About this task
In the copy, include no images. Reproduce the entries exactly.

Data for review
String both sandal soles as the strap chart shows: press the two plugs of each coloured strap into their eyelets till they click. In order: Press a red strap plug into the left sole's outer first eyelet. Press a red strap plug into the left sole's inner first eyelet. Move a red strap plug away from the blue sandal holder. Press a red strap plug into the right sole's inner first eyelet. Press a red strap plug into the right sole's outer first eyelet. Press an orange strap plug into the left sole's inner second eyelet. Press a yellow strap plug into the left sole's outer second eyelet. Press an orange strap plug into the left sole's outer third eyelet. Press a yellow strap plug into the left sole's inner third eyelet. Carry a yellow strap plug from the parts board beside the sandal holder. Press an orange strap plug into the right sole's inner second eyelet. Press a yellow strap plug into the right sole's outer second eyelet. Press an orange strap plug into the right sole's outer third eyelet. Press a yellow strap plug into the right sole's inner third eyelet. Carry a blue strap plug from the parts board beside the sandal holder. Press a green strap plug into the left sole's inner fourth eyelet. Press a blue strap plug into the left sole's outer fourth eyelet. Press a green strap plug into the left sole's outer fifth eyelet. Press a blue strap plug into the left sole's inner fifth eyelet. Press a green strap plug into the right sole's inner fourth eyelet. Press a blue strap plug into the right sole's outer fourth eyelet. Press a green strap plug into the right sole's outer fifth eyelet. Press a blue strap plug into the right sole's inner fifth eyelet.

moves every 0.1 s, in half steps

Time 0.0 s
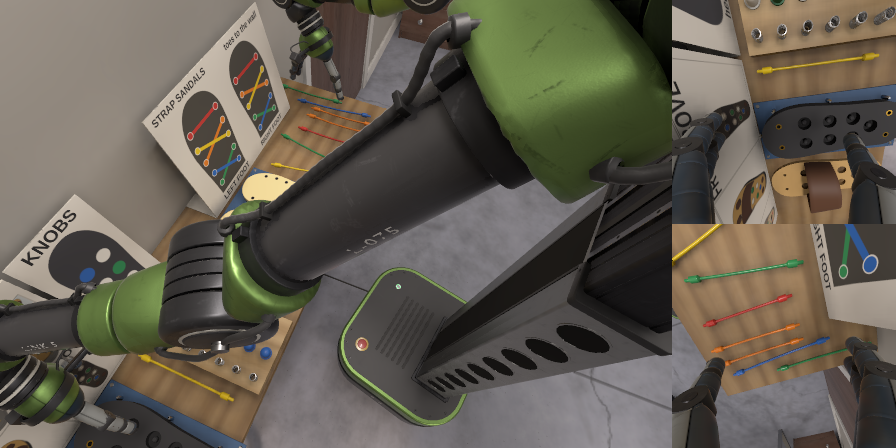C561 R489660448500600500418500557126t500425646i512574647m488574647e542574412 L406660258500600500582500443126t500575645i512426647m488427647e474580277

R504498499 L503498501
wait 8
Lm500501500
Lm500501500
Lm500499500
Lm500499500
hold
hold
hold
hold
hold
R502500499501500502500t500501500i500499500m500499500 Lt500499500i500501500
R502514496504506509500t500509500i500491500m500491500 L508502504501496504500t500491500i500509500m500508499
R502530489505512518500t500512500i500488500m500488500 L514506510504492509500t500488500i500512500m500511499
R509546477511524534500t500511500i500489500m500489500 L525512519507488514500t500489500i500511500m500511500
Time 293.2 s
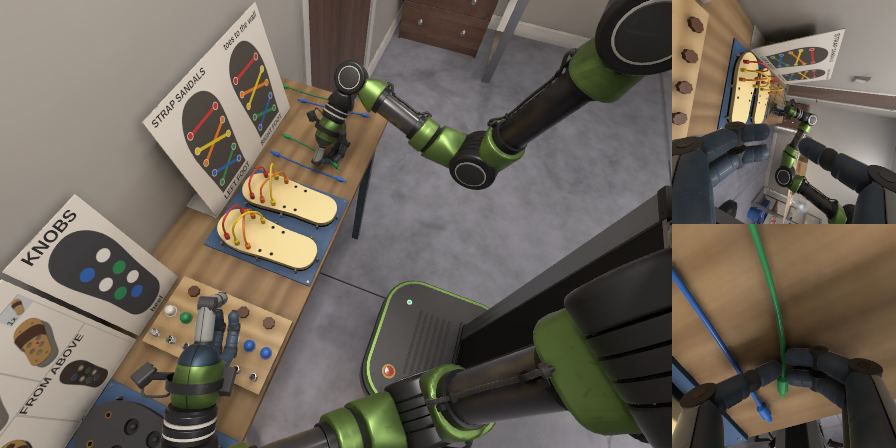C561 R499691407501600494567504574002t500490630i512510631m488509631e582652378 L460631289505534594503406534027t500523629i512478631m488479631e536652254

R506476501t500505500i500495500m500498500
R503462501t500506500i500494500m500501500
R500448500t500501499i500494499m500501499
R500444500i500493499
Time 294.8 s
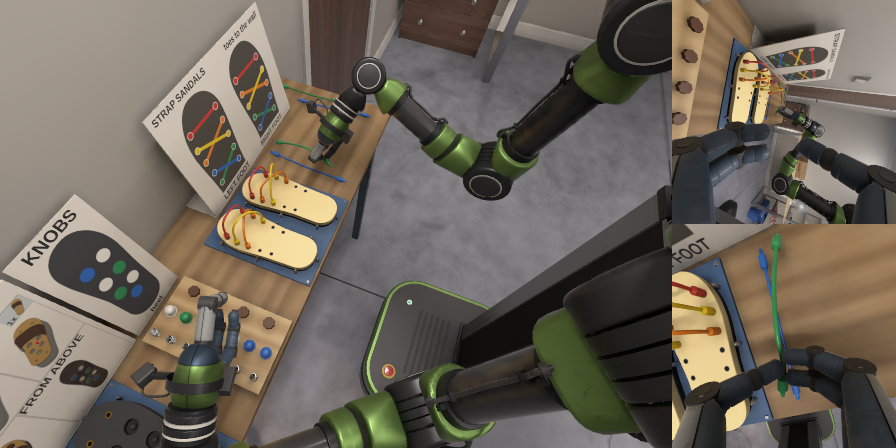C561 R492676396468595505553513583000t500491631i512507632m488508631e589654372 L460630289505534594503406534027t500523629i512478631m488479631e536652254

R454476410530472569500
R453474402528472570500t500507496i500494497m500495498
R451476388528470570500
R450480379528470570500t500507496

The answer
String both sandal soles as the strap chart shows: press the two plugs of each coloured strap into their eyelets till they click. In order: Press a red strap plug into the left sole's outer first eyelet. Press a red strap plug into the left sole's inner first eyelet. Move a red strap plug away from the blue sandal holder. Press a red strap plug into the right sole's inner first eyelet. Press a red strap plug into the right sole's outer first eyelet. Press an orange strap plug into the left sole's inner second eyelet. Press a yellow strap plug into the left sole's outer second eyelet. Press an orange strap plug into the left sole's outer third eyelet. Press a yellow strap plug into the left sole's inner third eyelet. Carry a yellow strap plug from the parts board beside the sandal holder. Press an orange strap plug into the right sole's inner second eyelet. Press a yellow strap plug into the right sole's outer second eyelet. Press an orange strap plug into the right sole's outer third eyelet. Press a yellow strap plug into the right sole's inner third eyelet. Carry a blue strap plug from the parts board beside the sandal holder. Press a green strap plug into the left sole's inner fourth eyelet. Press a blue strap plug into the left sole's outer fourth eyelet. Press a green strap plug into the left sole's outer fifth eyelet. Press a blue strap plug into the left sole's inner fifth eyelet. Press a green strap plug into the right sole's inner fourth eyelet. Press a blue strap plug into the right sole's outer fourth eyelet. Press a green strap plug into the right sole's outer fifth eyelet. Press a blue strap plug into the right sole's inner fifth eyelet.

moves every 0.1 s, in half steps

Time 0.0 s
C561 R489660448500600500418500557126t500425646i512574647m488574647e542574412 L406660258500600500582500443126t500575645i512426647m488427647e474580277

R504498499 L503498501
wait 8
Lm500501500
Lm500501500
Lm500499500
Lm500499500
hold
hold
hold
hold
hold
R502500499501500502500t500501500i500499500m500499500 Lt500499500i500501500
R502514496504506509500t500509500i500491500m500491500 L508502504501496504500t500491500i500509500m500508499
R502530489505512518500t500512500i500488500m500488500 L514506510504492509500t500488500i500512500m500511499
R509546477511524534500t500511500i500489500m500489500 L525512519507488514500t500489500i500511500m500511500
Time 293.2 s
C561 R499691407501600494567504574002t500490630i512510631m488509631e582652378 L460631289505534594503406534027t500523629i512478631m488479631e536652254

R506476501t500505500i500495500m500498500
R503462501t500506500i500494500m500501500
R500448500t500501499i500494499m500501499
R500444500i500493499
Time 294.8 s
C561 R492676396468595505553513583000t500491631i512507632m488508631e589654372 L460630289505534594503406534027t500523629i512478631m488479631e536652254

R454476410530472569500
R453474402528472570500t500507496i500494497m500495498
R451476388528470570500
R450480379528470570500t500507496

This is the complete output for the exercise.